Impact of Y chromosome loss on the risk of Parkinson's disease and progression
Loss of Y chromosome (LOY), an age-related somatic mutation, is associated with various age-related diseases, but its role in the onset and progression of Parkinson's disease (PD) remains unclear. This study investigated the relationship between blood LOY levels and the risk of PD onset and progression.
We estimated the LOY level for each male participant based on genome-wide arrays or whole genome sequencing data. We performed Cox proportional hazards regression analysis among 222,598 male participants in the UK Biobank and linear mixed model analysis involving 2574 male individuals with PD across 14 cohorts, encompassing 19,562 visits. In the Parkinson's Progression Markers Initiative (PPMI) cohort, we further compared brain structure using T1-weighted magnetic resonance imaging (MRI) scans, and carried out brain network functional connectivity analysis based on resting-state functional MRI (rs-fMRI) datasets. Additionally, we assessed the LOY status in single-nucleus RNA sequencing (snRNA-seq) data, which included 1,303,531 cells from 279 post-mortem samples across five brain regions, and performed temporal dynamic gene expression analysis.

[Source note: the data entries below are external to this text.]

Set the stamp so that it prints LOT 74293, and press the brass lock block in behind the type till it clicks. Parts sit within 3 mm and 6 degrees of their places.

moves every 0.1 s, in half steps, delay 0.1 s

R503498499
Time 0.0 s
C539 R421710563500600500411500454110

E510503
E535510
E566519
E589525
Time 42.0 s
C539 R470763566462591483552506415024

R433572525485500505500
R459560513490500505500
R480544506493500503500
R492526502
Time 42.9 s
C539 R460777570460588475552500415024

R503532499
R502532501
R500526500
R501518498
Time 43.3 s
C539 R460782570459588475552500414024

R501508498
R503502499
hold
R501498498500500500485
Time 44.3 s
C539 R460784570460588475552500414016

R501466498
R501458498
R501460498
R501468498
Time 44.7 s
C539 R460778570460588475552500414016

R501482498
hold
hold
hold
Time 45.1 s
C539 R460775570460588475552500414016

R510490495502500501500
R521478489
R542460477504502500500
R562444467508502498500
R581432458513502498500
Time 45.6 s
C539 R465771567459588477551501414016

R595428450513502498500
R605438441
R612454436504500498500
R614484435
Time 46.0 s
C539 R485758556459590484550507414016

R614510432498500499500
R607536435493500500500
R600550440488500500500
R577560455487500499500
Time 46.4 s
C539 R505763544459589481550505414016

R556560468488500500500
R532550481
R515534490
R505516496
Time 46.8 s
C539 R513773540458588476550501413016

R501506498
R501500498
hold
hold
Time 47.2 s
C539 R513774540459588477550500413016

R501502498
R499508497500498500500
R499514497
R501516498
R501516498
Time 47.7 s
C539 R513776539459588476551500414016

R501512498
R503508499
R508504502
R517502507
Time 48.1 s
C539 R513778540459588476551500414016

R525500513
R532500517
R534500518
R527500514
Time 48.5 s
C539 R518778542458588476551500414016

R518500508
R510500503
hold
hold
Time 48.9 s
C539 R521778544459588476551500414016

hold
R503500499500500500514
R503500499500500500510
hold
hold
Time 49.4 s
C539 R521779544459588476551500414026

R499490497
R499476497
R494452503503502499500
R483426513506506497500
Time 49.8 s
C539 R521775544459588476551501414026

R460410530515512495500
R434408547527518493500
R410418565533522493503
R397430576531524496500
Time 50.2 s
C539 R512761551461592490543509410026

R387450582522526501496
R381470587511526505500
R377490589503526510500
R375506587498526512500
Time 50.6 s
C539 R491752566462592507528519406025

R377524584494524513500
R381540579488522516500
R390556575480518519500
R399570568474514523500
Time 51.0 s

Male participants with LOY had a slightly higher risk of developing PD during follow-up (HR = 1·16, 95% CI = 1·01-1·34, P = 0·04). Among males affected by PD, LOY carriers experienced accelerated neurodegenerative progression, manifesting as more rapid motor impairment (P = 0·0072) and cognitive decline (P = 0·0005) compared to non-LOY carriers. Patients with PD carrying LOY also exhibited decreased network functional connectivity in certain brain regions. Notably, LOY cells were particularly enriched in microglia/immune and vascular/epithelial cells, and a subset of genes in LOY-Mic P2RY12 cells were associated with PD progression.
This data-driven study highlights the potential association of LOY with the onset and progression of PD through the analysis of multi-scale data, including clinical phenotypes, brain neuroimaging maps, and molecular profiles from single-nucleus transcriptome across multi-brain regions. These findings suggest that LOY may be an accomplice to the onset and progression of PD.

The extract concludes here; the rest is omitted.